From: Jakub Kicinski

Date: Tue Jun 02 2026 - 22:27:26 EST


This is an AI-generated review of your patch. The human sending this
email has considered the AI review valid, or at least plausible.
---
net/mlx5e: TC, enable steering for SD LAG

Extends TC flow steering to support the SD LAG mode by adding
mlx5_lag_is_sd()/mlx5_sd_is_primary() helpers, redirecting uplink
priv/proto_dev queries to the primary eswitch in SD setups, and adding
peer-flow handling for secondary devices.

> diff --git a/drivers/net/ethernet/mellanox/mlx5/core/en_tc.c b/drivers/net/ethernet/mellanox/mlx5/core/en_tc.c
> index 2a16368a948e..910492eb51f2 100644
> --- a/drivers/net/ethernet/mellanox/mlx5/core/en_tc.c
> +++ b/drivers/net/ethernet/mellanox/mlx5/core/en_tc.c

[ ... ]

> @@ -4196,9 +4197,26 @@ static bool is_lag_dev(struct mlx5e_priv *priv,
> same_hw_reps(priv, peer_netdev));
> }
>
> +static bool is_sd_eligible(struct mlx5e_priv *priv,
> + struct net_device *peer_netdev)
> +{
> + struct mlx5e_priv *peer_priv;
> +
> + peer_priv = netdev_priv(peer_netdev);
> + return same_hw_reps(priv, peer_netdev) &&
> + mlx5_lag_is_sd(priv->mdev) &&
> + (mlx5_sd_get_primary(priv->mdev) ==
> + mlx5_sd_get_primary(peer_priv->mdev));
> +}

[Medium]
With the redefinition of mlx5_sd_get_primary() to return NULL when
sd->devcom is not ready, can both calls here legitimately return NULL
during a teardown race and make the equality test succeed?

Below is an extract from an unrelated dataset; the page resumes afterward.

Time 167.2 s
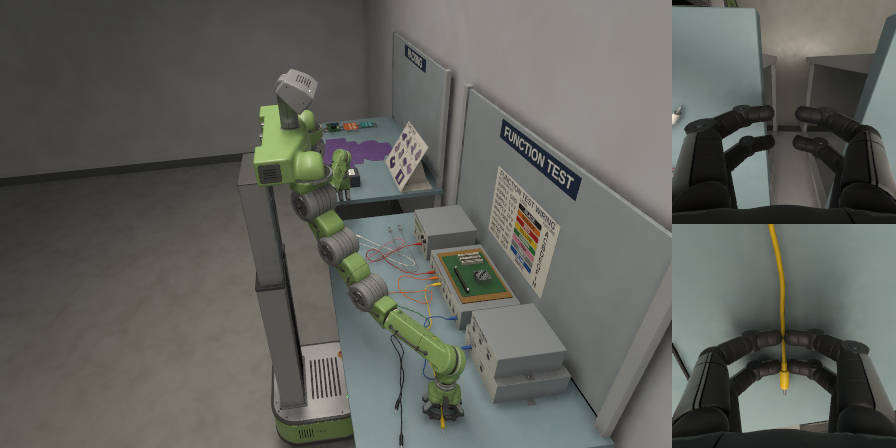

In that situation is_sd_eligible() would report two unrelated devices
as belonging to the same SD primary.

Would something like this be more robust:

struct mlx5_core_dev *primary = mlx5_sd_get_primary(priv->mdev);

return same_hw_reps(priv, peer_netdev) &&
mlx5_lag_is_sd(priv->mdev) &&
primary &&
primary == mlx5_sd_get_primary(peer_priv->mdev);

> +
> static bool is_multiport_eligible(struct mlx5e_priv *priv, struct net_device *out_dev)
> {
> - return same_hw_reps(priv, out_dev) && mlx5_lag_is_mpesw(priv->mdev);
> + struct mlx5_core_dev *primary = mlx5_sd_get_primary(priv->mdev);
> +
> + if (!primary)
> + return false;
> +
> + return same_hw_reps(priv, out_dev) && mlx5_lag_is_mpesw(primary);
> }

[ ... ]

> @@ -4351,7 +4372,7 @@ static struct rhashtable *get_tc_ht(struct mlx5e_priv *priv,
> return &tc->ht;
> }
>
> -static bool is_peer_flow_needed(struct mlx5e_tc_flow *flow)
> +static bool is_peer_flow_needed(struct mlx5e_tc_flow *flow, bool *is_sd)
> {
> struct mlx5_esw_flow_attr *esw_attr = flow->attr->esw_attr;
> struct mlx5_flow_attr *attr = flow->attr;
> @@ -4372,6 +4393,13 @@ static bool is_peer_flow_needed(struct mlx5e_tc_flow *flow)
> if (mlx5_lag_is_mpesw(esw_attr->in_mdev))
> return true;
>
> + if (mlx5_lag_is_sd(esw_attr->in_mdev) &&
> + !mlx5_sd_is_primary(esw_attr->in_mdev)) {
> + if (!mlx5_lag_is_mpesw(mlx5_sd_get_primary(esw_attr->in_mdev)))
> + *is_sd = true;
> + return true;
> + }
> +
> return false;
> }

[High]
Can mlx5_sd_get_primary(esw_attr->in_mdev) return NULL here?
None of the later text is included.